With vector<lower=0>[2] a; I get the same crash. Does it run on R/RStudio…? Maybe the model is so poorly specified that it crashes R but not cmdstanr?

Weird. I’m in rstudio and this runs

library(cmdstanr)
library(data.table)
mod <- cmdstan_model("weibull_crash.stan")

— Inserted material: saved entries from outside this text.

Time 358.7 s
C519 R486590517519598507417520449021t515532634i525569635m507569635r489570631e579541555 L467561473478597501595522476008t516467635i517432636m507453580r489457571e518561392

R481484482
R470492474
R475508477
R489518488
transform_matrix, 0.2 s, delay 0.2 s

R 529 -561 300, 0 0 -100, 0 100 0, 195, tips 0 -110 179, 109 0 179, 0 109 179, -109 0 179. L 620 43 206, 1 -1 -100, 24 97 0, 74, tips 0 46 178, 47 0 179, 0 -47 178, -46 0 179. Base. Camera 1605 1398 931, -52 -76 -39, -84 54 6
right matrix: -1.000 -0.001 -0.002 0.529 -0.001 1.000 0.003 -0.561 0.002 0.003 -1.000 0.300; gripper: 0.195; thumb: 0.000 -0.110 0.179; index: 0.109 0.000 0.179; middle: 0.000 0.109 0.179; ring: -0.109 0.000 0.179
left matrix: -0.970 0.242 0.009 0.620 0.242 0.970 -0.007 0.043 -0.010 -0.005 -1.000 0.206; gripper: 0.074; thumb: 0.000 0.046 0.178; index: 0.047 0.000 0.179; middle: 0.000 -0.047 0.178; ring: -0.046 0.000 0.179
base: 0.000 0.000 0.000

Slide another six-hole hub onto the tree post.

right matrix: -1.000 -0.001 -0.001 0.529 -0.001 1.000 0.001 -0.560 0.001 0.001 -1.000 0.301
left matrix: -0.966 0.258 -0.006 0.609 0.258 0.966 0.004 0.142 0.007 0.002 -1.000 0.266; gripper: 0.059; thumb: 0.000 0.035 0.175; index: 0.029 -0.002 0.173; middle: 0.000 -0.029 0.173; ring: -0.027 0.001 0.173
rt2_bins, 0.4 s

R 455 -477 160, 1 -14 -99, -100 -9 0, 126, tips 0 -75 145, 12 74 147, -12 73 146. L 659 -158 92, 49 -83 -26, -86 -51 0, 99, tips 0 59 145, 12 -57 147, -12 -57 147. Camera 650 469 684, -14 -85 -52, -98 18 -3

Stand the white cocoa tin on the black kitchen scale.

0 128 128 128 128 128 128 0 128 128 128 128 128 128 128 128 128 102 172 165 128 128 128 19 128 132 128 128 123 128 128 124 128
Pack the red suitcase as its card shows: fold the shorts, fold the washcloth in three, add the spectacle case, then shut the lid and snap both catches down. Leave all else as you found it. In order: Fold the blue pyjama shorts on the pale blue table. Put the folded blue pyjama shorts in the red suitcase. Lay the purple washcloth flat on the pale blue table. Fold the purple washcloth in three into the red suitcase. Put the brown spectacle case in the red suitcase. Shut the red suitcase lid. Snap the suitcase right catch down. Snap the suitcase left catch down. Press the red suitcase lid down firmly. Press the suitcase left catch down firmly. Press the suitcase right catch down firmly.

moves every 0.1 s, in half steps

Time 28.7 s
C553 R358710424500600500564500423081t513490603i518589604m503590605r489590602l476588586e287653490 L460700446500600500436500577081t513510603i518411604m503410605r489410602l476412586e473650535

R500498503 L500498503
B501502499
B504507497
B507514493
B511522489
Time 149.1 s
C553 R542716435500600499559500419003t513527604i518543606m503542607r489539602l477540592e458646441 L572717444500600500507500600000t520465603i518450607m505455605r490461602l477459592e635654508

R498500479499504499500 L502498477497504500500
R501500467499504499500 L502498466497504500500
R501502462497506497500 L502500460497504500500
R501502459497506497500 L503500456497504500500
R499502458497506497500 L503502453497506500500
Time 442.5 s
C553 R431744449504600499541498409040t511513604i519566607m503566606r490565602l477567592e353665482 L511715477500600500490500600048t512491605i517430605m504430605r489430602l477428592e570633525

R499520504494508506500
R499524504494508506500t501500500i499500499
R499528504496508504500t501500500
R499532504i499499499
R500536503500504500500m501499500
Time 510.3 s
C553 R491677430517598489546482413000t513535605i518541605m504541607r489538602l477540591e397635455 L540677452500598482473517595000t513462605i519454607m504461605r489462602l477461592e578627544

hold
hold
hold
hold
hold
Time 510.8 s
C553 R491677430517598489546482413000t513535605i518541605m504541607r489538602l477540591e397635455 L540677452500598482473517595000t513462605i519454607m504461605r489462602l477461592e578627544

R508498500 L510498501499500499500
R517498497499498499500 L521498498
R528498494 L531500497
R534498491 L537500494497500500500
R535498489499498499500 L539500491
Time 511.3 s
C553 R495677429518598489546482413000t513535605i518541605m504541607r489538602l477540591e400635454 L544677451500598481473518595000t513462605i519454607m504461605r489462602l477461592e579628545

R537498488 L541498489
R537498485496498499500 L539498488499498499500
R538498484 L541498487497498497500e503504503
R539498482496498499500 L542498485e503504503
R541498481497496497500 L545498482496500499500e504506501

black <- rweibull(1000, 1.1, 65)
other <- rweibull(1000, 1.1, 55)

d <-data.table(days_to_event=c(black,other),color_id=c(rep(1,1000),rep(2,1000)))
d[, adopted := ifelse(days_to_event >= 200, 0, 1)]

dat <- list(
  N=nrow(d),
  days_to_event = d$days_to_event,
  color_id = d$color_id ,
  adopted = d$adopted
)
out <- mod$sample(data = dat,
                  parallel_chains = 4)
1 Like

RStan crashes are commonly caused by a couple of things:

  • Having -march=native in your Makevars.win
  • Recently upgrading from R3.x to R4.x and having the old .rds model files get loaded
  • Not having enough RAM to store all parameter estimates for the model

If none of those are your issue, then restart R (making sure rstan doesn’t get loaded) and try reinstalling rstan and StanHeaders from source via:

# Compile packages using all cores
Sys.setenv(MAKEFLAGS = paste0("-j",parallel::detectCores()))

install.packages(c("StanHeaders","rstan"),type="source")
3 Likes

Thanks @spinkney @andrjohns , reinstalling rstan solved the problem.

3 Likes

I observed the same problem agains shortly after. Removing the .rds file solved it.